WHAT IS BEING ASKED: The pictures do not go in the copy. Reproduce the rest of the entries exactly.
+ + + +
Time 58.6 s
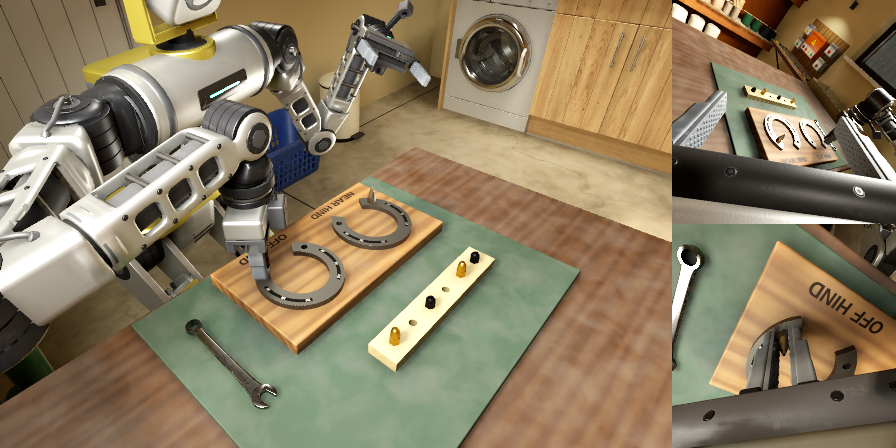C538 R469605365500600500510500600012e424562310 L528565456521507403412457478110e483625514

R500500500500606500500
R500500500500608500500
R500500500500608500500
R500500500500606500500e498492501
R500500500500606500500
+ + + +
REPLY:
Time 58.6 s
C538 R469605365500600500510500600012e424562310 L528565456521507403412457478110e483625514

R500500500500606500500
R500500500500608500500
R500500500500608500500
R500500500500606500500e498492501
R500500500500606500500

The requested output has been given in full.